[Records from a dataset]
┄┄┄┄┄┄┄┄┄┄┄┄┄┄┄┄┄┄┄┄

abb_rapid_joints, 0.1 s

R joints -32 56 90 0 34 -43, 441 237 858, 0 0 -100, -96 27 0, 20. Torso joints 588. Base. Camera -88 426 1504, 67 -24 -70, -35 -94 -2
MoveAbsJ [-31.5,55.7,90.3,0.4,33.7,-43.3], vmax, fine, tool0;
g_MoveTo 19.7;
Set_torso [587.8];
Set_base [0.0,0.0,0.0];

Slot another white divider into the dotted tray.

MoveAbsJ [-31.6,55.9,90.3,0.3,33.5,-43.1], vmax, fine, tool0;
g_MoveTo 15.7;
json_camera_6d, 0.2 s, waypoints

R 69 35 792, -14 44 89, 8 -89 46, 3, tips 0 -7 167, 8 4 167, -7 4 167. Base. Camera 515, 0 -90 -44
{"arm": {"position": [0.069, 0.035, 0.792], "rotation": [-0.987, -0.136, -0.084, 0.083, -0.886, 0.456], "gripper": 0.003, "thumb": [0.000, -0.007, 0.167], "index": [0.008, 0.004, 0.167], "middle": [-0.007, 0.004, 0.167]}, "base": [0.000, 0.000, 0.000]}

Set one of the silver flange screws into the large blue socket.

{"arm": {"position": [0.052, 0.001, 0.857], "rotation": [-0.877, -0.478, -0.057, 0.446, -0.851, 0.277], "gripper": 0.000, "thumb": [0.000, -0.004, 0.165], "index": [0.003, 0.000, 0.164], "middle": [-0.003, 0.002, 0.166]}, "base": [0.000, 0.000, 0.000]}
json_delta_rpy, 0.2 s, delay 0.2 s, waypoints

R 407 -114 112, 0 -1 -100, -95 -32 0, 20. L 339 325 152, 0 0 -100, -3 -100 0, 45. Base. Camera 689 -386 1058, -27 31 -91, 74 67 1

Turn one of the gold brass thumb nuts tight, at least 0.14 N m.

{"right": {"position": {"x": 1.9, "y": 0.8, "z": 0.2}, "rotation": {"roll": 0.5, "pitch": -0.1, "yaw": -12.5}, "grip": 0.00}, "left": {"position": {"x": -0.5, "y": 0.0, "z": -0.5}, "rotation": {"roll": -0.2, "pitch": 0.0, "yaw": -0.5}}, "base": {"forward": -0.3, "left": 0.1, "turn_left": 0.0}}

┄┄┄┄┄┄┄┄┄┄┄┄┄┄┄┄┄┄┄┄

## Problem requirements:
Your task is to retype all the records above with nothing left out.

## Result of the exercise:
abb_rapid_joints, 0.1 s

R joints -32 56 90 0 34 -43, 441 237 858, 0 0 -100, -96 27 0, 20. Torso joints 588. Base. Camera -88 426 1504, 67 -24 -70, -35 -94 -2
MoveAbsJ [-31.5,55.7,90.3,0.4,33.7,-43.3], vmax, fine, tool0;
g_MoveTo 19.7;
Set_torso [587.8];
Set_base [0.0,0.0,0.0];

Slot another white divider into the dotted tray.

MoveAbsJ [-31.6,55.9,90.3,0.3,33.5,-43.1], vmax, fine, tool0;
g_MoveTo 15.7;
json_camera_6d, 0.2 s, waypoints

R 69 35 792, -14 44 89, 8 -89 46, 3, tips 0 -7 167, 8 4 167, -7 4 167. Base. Camera 515, 0 -90 -44
{"arm": {"position": [0.069, 0.035, 0.792], "rotation": [-0.987, -0.136, -0.084, 0.083, -0.886, 0.456], "gripper": 0.003, "thumb": [0.000, -0.007, 0.167], "index": [0.008, 0.004, 0.167], "middle": [-0.007, 0.004, 0.167]}, "base": [0.000, 0.000, 0.000]}

Set one of the silver flange screws into the large blue socket.

{"arm": {"position": [0.052, 0.001, 0.857], "rotation": [-0.877, -0.478, -0.057, 0.446, -0.851, 0.277], "gripper": 0.000, "thumb": [0.000, -0.004, 0.165], "index": [0.003, 0.000, 0.164], "middle": [-0.003, 0.002, 0.166]}, "base": [0.000, 0.000, 0.000]}
json_delta_rpy, 0.2 s, delay 0.2 s, waypoints

R 407 -114 112, 0 -1 -100, -95 -32 0, 20. L 339 325 152, 0 0 -100, -3 -100 0, 45. Base. Camera 689 -386 1058, -27 31 -91, 74 67 1

Turn one of the gold brass thumb nuts tight, at least 0.14 N m.

{"right": {"position": {"x": 1.9, "y": 0.8, "z": 0.2}, "rotation": {"roll": 0.5, "pitch": -0.1, "yaw": -12.5}, "grip": 0.00}, "left": {"position": {"x": -0.5, "y": 0.0, "z": -0.5}, "rotation": {"roll": -0.2, "pitch": 0.0, "yaw": -0.5}}, "base": {"forward": -0.3, "left": 0.1, "turn_left": 0.0}}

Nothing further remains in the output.